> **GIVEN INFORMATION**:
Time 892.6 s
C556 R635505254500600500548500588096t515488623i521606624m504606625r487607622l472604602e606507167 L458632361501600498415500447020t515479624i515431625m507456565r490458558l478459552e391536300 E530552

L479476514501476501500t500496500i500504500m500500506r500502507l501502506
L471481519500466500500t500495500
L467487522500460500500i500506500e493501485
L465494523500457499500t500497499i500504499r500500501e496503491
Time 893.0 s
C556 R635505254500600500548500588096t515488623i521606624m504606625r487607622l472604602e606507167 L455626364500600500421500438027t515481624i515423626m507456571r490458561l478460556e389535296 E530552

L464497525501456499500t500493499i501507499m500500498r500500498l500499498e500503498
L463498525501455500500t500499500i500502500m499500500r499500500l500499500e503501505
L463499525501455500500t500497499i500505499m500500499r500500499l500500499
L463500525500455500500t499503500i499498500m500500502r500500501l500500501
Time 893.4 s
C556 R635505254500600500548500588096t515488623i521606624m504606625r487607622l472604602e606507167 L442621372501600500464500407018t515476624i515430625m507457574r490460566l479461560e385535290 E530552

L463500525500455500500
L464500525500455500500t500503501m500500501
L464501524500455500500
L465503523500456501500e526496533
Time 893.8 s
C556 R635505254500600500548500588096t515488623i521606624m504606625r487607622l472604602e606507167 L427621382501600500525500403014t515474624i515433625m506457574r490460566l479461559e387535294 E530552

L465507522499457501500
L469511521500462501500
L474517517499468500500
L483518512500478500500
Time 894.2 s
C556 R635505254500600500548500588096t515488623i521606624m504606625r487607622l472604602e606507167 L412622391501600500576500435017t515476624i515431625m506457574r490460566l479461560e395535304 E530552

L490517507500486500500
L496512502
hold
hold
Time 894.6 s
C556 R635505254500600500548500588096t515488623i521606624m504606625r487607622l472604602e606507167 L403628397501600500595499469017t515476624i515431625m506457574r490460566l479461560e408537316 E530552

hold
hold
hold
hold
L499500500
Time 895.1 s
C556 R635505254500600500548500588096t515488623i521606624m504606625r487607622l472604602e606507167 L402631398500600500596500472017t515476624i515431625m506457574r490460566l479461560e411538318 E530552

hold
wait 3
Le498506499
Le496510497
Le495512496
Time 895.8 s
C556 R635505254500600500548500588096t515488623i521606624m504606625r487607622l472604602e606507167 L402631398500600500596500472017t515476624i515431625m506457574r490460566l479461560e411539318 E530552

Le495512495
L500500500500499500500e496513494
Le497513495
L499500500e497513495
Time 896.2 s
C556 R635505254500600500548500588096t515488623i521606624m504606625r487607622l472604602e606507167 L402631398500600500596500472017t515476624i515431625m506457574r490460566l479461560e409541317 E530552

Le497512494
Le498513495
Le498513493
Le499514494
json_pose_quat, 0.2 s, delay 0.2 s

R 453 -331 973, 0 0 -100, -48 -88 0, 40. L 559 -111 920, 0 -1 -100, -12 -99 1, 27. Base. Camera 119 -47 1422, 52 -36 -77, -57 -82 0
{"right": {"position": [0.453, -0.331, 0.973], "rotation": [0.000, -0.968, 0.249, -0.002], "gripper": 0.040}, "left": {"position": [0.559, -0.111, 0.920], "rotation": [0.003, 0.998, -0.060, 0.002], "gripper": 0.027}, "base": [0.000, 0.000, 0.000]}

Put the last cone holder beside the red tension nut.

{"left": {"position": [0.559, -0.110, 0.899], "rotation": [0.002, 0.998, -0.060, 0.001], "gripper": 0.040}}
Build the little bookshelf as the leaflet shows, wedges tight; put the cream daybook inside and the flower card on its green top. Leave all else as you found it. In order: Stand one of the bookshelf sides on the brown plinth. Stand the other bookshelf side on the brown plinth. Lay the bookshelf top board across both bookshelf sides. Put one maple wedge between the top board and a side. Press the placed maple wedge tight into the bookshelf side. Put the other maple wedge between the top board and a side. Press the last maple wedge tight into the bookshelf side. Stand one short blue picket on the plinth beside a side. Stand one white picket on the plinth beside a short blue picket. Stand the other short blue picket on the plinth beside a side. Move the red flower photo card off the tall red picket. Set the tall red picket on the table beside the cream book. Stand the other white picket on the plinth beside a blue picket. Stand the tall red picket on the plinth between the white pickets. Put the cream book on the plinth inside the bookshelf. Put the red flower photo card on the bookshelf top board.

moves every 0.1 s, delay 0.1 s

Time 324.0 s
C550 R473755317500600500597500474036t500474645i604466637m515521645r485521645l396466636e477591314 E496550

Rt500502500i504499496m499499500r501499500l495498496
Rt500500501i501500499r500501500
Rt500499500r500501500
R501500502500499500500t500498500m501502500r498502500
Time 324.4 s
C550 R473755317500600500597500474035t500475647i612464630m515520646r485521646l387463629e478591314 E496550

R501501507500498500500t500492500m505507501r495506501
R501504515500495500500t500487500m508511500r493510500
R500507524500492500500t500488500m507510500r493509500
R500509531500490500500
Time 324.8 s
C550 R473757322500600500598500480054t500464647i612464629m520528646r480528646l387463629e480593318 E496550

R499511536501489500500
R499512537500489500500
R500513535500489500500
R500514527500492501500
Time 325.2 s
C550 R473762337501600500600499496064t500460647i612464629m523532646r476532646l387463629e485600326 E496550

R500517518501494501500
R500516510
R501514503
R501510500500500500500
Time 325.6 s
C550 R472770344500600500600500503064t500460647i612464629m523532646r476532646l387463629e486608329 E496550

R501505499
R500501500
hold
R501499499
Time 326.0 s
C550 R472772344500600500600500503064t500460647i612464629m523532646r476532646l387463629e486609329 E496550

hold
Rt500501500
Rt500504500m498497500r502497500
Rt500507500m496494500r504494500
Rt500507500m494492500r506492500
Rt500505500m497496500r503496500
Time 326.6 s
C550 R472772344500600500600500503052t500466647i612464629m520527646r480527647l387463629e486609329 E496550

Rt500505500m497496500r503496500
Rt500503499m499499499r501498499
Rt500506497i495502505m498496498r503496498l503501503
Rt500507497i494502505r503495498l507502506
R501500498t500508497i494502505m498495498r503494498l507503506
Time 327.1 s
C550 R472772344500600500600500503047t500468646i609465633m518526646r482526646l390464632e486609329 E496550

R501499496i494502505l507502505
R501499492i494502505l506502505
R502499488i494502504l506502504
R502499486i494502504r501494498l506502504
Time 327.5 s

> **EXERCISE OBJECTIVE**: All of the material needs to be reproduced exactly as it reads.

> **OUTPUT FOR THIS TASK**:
Time 892.6 s
C556 R635505254500600500548500588096t515488623i521606624m504606625r487607622l472604602e606507167 L458632361501600498415500447020t515479624i515431625m507456565r490458558l478459552e391536300 E530552

L479476514501476501500t500496500i500504500m500500506r500502507l501502506
L471481519500466500500t500495500
L467487522500460500500i500506500e493501485
L465494523500457499500t500497499i500504499r500500501e496503491
Time 893.0 s
C556 R635505254500600500548500588096t515488623i521606624m504606625r487607622l472604602e606507167 L455626364500600500421500438027t515481624i515423626m507456571r490458561l478460556e389535296 E530552

L464497525501456499500t500493499i501507499m500500498r500500498l500499498e500503498
L463498525501455500500t500499500i500502500m499500500r499500500l500499500e503501505
L463499525501455500500t500497499i500505499m500500499r500500499l500500499
L463500525500455500500t499503500i499498500m500500502r500500501l500500501
Time 893.4 s
C556 R635505254500600500548500588096t515488623i521606624m504606625r487607622l472604602e606507167 L442621372501600500464500407018t515476624i515430625m507457574r490460566l479461560e385535290 E530552

L463500525500455500500
L464500525500455500500t500503501m500500501
L464501524500455500500
L465503523500456501500e526496533
Time 893.8 s
C556 R635505254500600500548500588096t515488623i521606624m504606625r487607622l472604602e606507167 L427621382501600500525500403014t515474624i515433625m506457574r490460566l479461559e387535294 E530552

L465507522499457501500
L469511521500462501500
L474517517499468500500
L483518512500478500500
Time 894.2 s
C556 R635505254500600500548500588096t515488623i521606624m504606625r487607622l472604602e606507167 L412622391501600500576500435017t515476624i515431625m506457574r490460566l479461560e395535304 E530552

L490517507500486500500
L496512502
hold
hold
Time 894.6 s
C556 R635505254500600500548500588096t515488623i521606624m504606625r487607622l472604602e606507167 L403628397501600500595499469017t515476624i515431625m506457574r490460566l479461560e408537316 E530552

hold
hold
hold
hold
L499500500
Time 895.1 s
C556 R635505254500600500548500588096t515488623i521606624m504606625r487607622l472604602e606507167 L402631398500600500596500472017t515476624i515431625m506457574r490460566l479461560e411538318 E530552

hold
wait 3
Le498506499
Le496510497
Le495512496
Time 895.8 s
C556 R635505254500600500548500588096t515488623i521606624m504606625r487607622l472604602e606507167 L402631398500600500596500472017t515476624i515431625m506457574r490460566l479461560e411539318 E530552

Le495512495
L500500500500499500500e496513494
Le497513495
L499500500e497513495
Time 896.2 s
C556 R635505254500600500548500588096t515488623i521606624m504606625r487607622l472604602e606507167 L402631398500600500596500472017t515476624i515431625m506457574r490460566l479461560e409541317 E530552

Le497512494
Le498513495
Le498513493
Le499514494
json_pose_quat, 0.2 s, delay 0.2 s

R 453 -331 973, 0 0 -100, -48 -88 0, 40. L 559 -111 920, 0 -1 -100, -12 -99 1, 27. Base. Camera 119 -47 1422, 52 -36 -77, -57 -82 0
{"right": {"position": [0.453, -0.331, 0.973], "rotation": [0.000, -0.968, 0.249, -0.002], "gripper": 0.040}, "left": {"position": [0.559, -0.111, 0.920], "rotation": [0.003, 0.998, -0.060, 0.002], "gripper": 0.027}, "base": [0.000, 0.000, 0.000]}

Put the last cone holder beside the red tension nut.

{"left": {"position": [0.559, -0.110, 0.899], "rotation": [0.002, 0.998, -0.060, 0.001], "gripper": 0.040}}
Build the little bookshelf as the leaflet shows, wedges tight; put the cream daybook inside and the flower card on its green top. Leave all else as you found it. In order: Stand one of the bookshelf sides on the brown plinth. Stand the other bookshelf side on the brown plinth. Lay the bookshelf top board across both bookshelf sides. Put one maple wedge between the top board and a side. Press the placed maple wedge tight into the bookshelf side. Put the other maple wedge between the top board and a side. Press the last maple wedge tight into the bookshelf side. Stand one short blue picket on the plinth beside a side. Stand one white picket on the plinth beside a short blue picket. Stand the other short blue picket on the plinth beside a side. Move the red flower photo card off the tall red picket. Set the tall red picket on the table beside the cream book. Stand the other white picket on the plinth beside a blue picket. Stand the tall red picket on the plinth between the white pickets. Put the cream book on the plinth inside the bookshelf. Put the red flower photo card on the bookshelf top board.

moves every 0.1 s, delay 0.1 s

Time 324.0 s
C550 R473755317500600500597500474036t500474645i604466637m515521645r485521645l396466636e477591314 E496550

Rt500502500i504499496m499499500r501499500l495498496
Rt500500501i501500499r500501500
Rt500499500r500501500
R501500502500499500500t500498500m501502500r498502500
Time 324.4 s
C550 R473755317500600500597500474035t500475647i612464630m515520646r485521646l387463629e478591314 E496550

R501501507500498500500t500492500m505507501r495506501
R501504515500495500500t500487500m508511500r493510500
R500507524500492500500t500488500m507510500r493509500
R500509531500490500500
Time 324.8 s
C550 R473757322500600500598500480054t500464647i612464629m520528646r480528646l387463629e480593318 E496550

R499511536501489500500
R499512537500489500500
R500513535500489500500
R500514527500492501500
Time 325.2 s
C550 R473762337501600500600499496064t500460647i612464629m523532646r476532646l387463629e485600326 E496550

R500517518501494501500
R500516510
R501514503
R501510500500500500500
Time 325.6 s
C550 R472770344500600500600500503064t500460647i612464629m523532646r476532646l387463629e486608329 E496550

R501505499
R500501500
hold
R501499499
Time 326.0 s
C550 R472772344500600500600500503064t500460647i612464629m523532646r476532646l387463629e486609329 E496550

hold
Rt500501500
Rt500504500m498497500r502497500
Rt500507500m496494500r504494500
Rt500507500m494492500r506492500
Rt500505500m497496500r503496500
Time 326.6 s
C550 R472772344500600500600500503052t500466647i612464629m520527646r480527647l387463629e486609329 E496550

Rt500505500m497496500r503496500
Rt500503499m499499499r501498499
Rt500506497i495502505m498496498r503496498l503501503
Rt500507497i494502505r503495498l507502506
R501500498t500508497i494502505m498495498r503494498l507503506
Time 327.1 s
C550 R472772344500600500600500503047t500468646i609465633m518526646r482526646l390464632e486609329 E496550

R501499496i494502505l507502505
R501499492i494502505l506502505
R502499488i494502504l506502504
R502499486i494502504r501494498l506502504
Time 327.5 s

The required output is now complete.